Netdev List
 help / color / mirror / Atom feed
From: Jakub Kicinski <kuba@kernel.org>
To: nikhil.rao@amd.com
Cc: Jakub Kicinski <kuba@kernel.org>,
	brett.creeley@amd.com, andrew+netdev@lunn.ch,
	davem@davemloft.net, edumazet@google.com, pabeni@redhat.com,
	netdev@vger.kernel.org, linux-kernel@vger.kernel.org,
	eric.joyner@amd.com, Vamsi.Atluri@amd.com
Subject: Re: [PATCH net-next v2 3/6] pds_core: add PLDM firmware update support via devlink flash
Date: Wed, 20 May 2026 16:44:32 -0700	[thread overview]
Message-ID: <20260520234432.567056-1-kuba@kernel.org> (raw)
In-Reply-To: <20260516-upstream_v2_clean-v2-3-7e0d66bf4020@amd.com>

This is an AI-generated review of your patch.
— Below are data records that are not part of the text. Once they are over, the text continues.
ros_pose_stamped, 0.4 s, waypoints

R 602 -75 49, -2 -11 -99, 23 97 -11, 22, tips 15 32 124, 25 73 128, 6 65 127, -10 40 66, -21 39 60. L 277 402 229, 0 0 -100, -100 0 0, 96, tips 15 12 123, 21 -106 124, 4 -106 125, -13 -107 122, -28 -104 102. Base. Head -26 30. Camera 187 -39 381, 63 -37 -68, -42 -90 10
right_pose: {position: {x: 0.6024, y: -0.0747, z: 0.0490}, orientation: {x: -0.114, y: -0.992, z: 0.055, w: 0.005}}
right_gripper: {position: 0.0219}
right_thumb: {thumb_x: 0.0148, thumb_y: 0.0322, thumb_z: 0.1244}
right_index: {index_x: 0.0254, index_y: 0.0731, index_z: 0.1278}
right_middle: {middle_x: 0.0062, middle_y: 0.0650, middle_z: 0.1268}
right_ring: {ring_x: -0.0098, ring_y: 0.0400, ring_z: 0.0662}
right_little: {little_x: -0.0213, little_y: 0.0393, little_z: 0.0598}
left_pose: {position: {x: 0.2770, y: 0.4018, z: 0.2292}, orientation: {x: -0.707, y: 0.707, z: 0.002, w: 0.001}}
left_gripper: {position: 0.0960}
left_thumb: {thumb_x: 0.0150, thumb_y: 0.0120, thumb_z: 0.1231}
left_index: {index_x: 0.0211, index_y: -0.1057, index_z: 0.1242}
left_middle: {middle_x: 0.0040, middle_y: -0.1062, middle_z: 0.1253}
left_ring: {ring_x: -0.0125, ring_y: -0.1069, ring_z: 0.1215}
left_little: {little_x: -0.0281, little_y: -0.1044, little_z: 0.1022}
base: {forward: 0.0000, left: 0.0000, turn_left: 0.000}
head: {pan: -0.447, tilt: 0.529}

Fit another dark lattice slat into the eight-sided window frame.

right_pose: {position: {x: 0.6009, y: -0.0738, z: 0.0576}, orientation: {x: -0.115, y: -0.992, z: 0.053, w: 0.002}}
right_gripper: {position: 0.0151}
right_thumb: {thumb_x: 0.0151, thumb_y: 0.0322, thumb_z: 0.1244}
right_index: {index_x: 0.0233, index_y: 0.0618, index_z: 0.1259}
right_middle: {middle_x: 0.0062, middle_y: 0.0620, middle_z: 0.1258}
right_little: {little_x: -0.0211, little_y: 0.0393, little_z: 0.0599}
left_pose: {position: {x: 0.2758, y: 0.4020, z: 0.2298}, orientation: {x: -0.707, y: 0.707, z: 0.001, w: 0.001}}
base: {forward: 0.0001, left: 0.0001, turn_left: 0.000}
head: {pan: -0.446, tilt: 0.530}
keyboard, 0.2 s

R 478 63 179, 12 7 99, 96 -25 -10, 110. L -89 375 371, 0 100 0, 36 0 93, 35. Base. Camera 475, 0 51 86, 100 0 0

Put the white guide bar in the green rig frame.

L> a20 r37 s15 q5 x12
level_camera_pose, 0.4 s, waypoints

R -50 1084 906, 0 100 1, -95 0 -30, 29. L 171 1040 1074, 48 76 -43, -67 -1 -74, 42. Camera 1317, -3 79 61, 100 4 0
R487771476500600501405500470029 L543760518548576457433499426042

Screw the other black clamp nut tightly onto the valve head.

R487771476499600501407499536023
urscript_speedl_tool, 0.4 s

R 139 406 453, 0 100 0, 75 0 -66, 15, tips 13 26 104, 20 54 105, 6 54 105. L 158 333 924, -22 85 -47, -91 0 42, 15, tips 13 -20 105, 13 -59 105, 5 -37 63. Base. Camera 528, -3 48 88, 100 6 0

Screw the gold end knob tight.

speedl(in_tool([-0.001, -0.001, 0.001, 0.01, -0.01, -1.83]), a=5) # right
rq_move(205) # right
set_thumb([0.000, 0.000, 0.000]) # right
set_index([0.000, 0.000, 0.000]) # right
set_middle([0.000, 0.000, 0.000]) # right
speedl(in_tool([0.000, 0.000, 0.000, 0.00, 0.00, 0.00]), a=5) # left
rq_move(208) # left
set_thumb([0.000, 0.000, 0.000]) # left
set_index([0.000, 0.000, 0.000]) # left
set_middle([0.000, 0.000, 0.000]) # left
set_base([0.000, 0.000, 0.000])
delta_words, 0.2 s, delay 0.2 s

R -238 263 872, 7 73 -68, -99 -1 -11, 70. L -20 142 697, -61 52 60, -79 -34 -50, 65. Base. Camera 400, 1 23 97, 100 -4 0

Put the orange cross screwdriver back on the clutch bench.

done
The human sending this
email has considered the AI review valid, or at least plausible.
---
pds_core: add PLDM firmware update support via devlink flash

This adds PLDM firmware update support to pds_core via the upstream
pldmfw API, allowing flashing of entire packages or individual
components through devlink dev flash.

> diff --git a/drivers/net/ethernet/amd/pds_core/fw.c b/drivers/net/ethernet/amd/pds_core/fw.c
> index fa626719e68d..f091a753bce9 100644
> --- a/drivers/net/ethernet/amd/pds_core/fw.c
> +++ b/drivers/net/ethernet/amd/pds_core/fw.c

[ ... ]

> +int pdsc_get_component_info(struct pdsc *pdsc)
> +{
> +	union pds_core_dev_cmd cmd = {
> +		.get_component_info.opcode = PDS_CORE_CMD_GET_COMPONENT_INFO,
> +		.get_component_info.ver = 1,
> +	};
> +	struct pds_core_component_list_info *list_info;
> +	union pds_core_dev_comp comp = {};
> +	dma_addr_t dma_addr;
> +	u8 num_components;
> +	int err, i;
> +
> +	list_info = kzalloc(PDS_PAGE_SIZE, GFP_KERNEL);
> +	if (!list_info)
> +		return -ENOMEM;
> +
> +	dma_addr = dma_map_single(pdsc->dev, list_info, PDS_PAGE_SIZE,
> +				  DMA_FROM_DEVICE);
> +	if (dma_mapping_error(pdsc->dev, dma_addr)) {
> +		dev_err(pdsc->dev,
> +			"Failed to dma_map component_list_info length %d\n",
> +			PDS_PAGE_SIZE);
> +		err = -ENOMEM;
> +		goto out;
> +	}
> +
> +	cmd.get_component_info.data_len = cpu_to_le16(PDS_PAGE_SIZE);
> +	cmd.get_component_info.data_pa = cpu_to_le64(dma_addr);
> +
> +	err = pdsc_devcmd(pdsc, &cmd, &comp, pdsc->devcmd_timeout * 2);
> +	dma_unmap_single(pdsc->dev, dma_addr, PDS_PAGE_SIZE, DMA_FROM_DEVICE);
> +	if (err)
> +		goto out;
> +
> +	if (comp.get_component_info.ver == 0) {
> +		/* Don't support backward compatibility as version 0 has
> +		 * alignment issues, so give a hint to users to update
> +		 * their firmware
> +		 */
> +		dev_warn(pdsc->dev,
> +			 "Incompatible get_component_info version %u reported by firmware\n",
> +			 comp.get_component_info.ver);
> +		err = 0;
> +		goto out;
> +	}

[Medium]
The comment states version 0 is not supported because of alignment
issues, but the code sets err = 0 and falls through with
pdsc->fw_components.num_components left at zero.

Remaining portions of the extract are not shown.